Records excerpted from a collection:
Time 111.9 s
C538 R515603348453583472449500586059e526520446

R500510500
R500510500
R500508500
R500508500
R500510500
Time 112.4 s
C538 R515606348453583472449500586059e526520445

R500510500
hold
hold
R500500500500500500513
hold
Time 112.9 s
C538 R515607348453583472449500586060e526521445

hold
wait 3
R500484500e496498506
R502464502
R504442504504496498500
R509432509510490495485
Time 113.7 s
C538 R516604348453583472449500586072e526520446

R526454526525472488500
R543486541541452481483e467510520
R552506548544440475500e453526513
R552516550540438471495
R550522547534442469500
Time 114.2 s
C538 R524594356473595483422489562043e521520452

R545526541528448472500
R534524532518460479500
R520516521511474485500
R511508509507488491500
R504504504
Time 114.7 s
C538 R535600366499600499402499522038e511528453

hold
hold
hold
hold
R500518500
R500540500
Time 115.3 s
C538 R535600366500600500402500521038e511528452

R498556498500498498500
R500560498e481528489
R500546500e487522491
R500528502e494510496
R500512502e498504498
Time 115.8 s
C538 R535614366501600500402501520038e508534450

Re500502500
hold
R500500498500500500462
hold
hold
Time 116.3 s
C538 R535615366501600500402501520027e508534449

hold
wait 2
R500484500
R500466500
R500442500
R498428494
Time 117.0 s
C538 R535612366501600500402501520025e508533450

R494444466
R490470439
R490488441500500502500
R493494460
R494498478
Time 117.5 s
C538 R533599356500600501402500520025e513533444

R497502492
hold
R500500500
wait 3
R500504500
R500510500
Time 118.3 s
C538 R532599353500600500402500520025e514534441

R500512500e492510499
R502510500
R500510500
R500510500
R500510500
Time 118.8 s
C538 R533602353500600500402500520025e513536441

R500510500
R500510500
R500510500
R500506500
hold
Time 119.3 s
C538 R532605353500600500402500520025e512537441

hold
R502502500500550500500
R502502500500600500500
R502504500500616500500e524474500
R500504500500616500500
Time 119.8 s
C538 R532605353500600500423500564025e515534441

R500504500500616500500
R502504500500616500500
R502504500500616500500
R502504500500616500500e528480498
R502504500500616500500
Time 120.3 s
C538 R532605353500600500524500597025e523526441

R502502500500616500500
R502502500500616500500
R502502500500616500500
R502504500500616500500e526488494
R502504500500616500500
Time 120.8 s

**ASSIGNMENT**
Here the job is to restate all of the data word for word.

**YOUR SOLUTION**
Time 111.9 s
C538 R515603348453583472449500586059e526520446

R500510500
R500510500
R500508500
R500508500
R500510500
Time 112.4 s
C538 R515606348453583472449500586059e526520445

R500510500
hold
hold
R500500500500500500513
hold
Time 112.9 s
C538 R515607348453583472449500586060e526521445

hold
wait 3
R500484500e496498506
R502464502
R504442504504496498500
R509432509510490495485
Time 113.7 s
C538 R516604348453583472449500586072e526520446

R526454526525472488500
R543486541541452481483e467510520
R552506548544440475500e453526513
R552516550540438471495
R550522547534442469500
Time 114.2 s
C538 R524594356473595483422489562043e521520452

R545526541528448472500
R534524532518460479500
R520516521511474485500
R511508509507488491500
R504504504
Time 114.7 s
C538 R535600366499600499402499522038e511528453

hold
hold
hold
hold
R500518500
R500540500
Time 115.3 s
C538 R535600366500600500402500521038e511528452

R498556498500498498500
R500560498e481528489
R500546500e487522491
R500528502e494510496
R500512502e498504498
Time 115.8 s
C538 R535614366501600500402501520038e508534450

Re500502500
hold
R500500498500500500462
hold
hold
Time 116.3 s
C538 R535615366501600500402501520027e508534449

hold
wait 2
R500484500
R500466500
R500442500
R498428494
Time 117.0 s
C538 R535612366501600500402501520025e508533450

R494444466
R490470439
R490488441500500502500
R493494460
R494498478
Time 117.5 s
C538 R533599356500600501402500520025e513533444

R497502492
hold
R500500500
wait 3
R500504500
R500510500
Time 118.3 s
C538 R532599353500600500402500520025e514534441

R500512500e492510499
R502510500
R500510500
R500510500
R500510500
Time 118.8 s
C538 R533602353500600500402500520025e513536441

R500510500
R500510500
R500510500
R500506500
hold
Time 119.3 s
C538 R532605353500600500402500520025e512537441

hold
R502502500500550500500
R502502500500600500500
R502504500500616500500e524474500
R500504500500616500500
Time 119.8 s
C538 R532605353500600500423500564025e515534441

R500504500500616500500
R502504500500616500500
R502504500500616500500
R502504500500616500500e528480498
R502504500500616500500
Time 120.3 s
C538 R532605353500600500524500597025e523526441

R502502500500616500500
R502502500500616500500
R502502500500616500500
R502504500500616500500e526488494
R502504500500616500500
Time 120.8 s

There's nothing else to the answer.